Are you using Heroku and want to run a program not included in the Heroku environment? I’m going to show you how.

For Speaker Deck we wanted to be able to extract the text from uploaded pdf’s so that we can index them and make them searchable, but the program we’d been using to do this on our dev machines, pdftotext (part of the XPDF library), wasn’t available on our Heroku instances.

On a whim I typed “heroku run bash” and sure enough I was dropped into a bash shell with our Heroku Cedar Stack instance.

heroku run bash

Then I went into our apps tmp directory and tried a wget with the xpdf url, but it failed so I tried curl with the -o option to output to file and it worked.
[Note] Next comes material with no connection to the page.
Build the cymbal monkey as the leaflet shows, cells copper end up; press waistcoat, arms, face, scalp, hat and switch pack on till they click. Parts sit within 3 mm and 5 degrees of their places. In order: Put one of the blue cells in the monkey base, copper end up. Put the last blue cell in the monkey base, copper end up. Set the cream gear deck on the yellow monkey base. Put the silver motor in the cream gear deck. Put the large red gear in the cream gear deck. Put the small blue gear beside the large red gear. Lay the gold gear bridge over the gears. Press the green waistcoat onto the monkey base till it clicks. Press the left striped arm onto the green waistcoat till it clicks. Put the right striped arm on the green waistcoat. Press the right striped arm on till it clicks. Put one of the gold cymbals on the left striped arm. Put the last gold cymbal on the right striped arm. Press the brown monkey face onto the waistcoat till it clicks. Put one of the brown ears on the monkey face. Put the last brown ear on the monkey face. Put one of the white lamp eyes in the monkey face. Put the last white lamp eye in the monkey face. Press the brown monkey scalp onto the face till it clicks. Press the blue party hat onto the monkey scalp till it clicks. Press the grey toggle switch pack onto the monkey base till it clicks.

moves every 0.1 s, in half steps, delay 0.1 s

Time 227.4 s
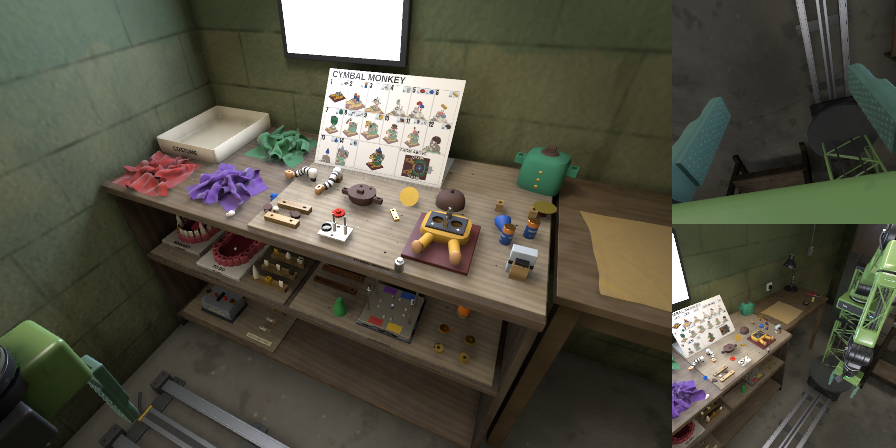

Then I unzipped the file and started building it!

curl ftp://ftp.foolabs.com/pub/xpdf/xpdf-3.02.tar.gz -o xpdf.tar.gz
tar zxvf xpdf.tar.gz
cd xpdf-3.02
./configure
make

When it was done building I found the executable we needed, pdftotext, sitting in the xpdf build directory. I scp’d it to my machine, created a bin directory in our apps folder, and stuck the executable there. Then with a quick git commit and git push to Heroku we were in business!

If I had an environment locally that was identical to the Heroku instance I could have built it locally, but to ensure it was built to run on the Heroku instance it just made sense to build it there in the first place.

The bin directory was added to the apps path automatically so I was able to execute the pdftotext program from inside our Rails app without a hitch.

Update: Josh Peek commented on the Hacker News post that he bundled the xpdf source in a gem which compiles itself at runtime… Probably a better longterm solution as it works if the underlying environment changes enough to break a prebuilt binary.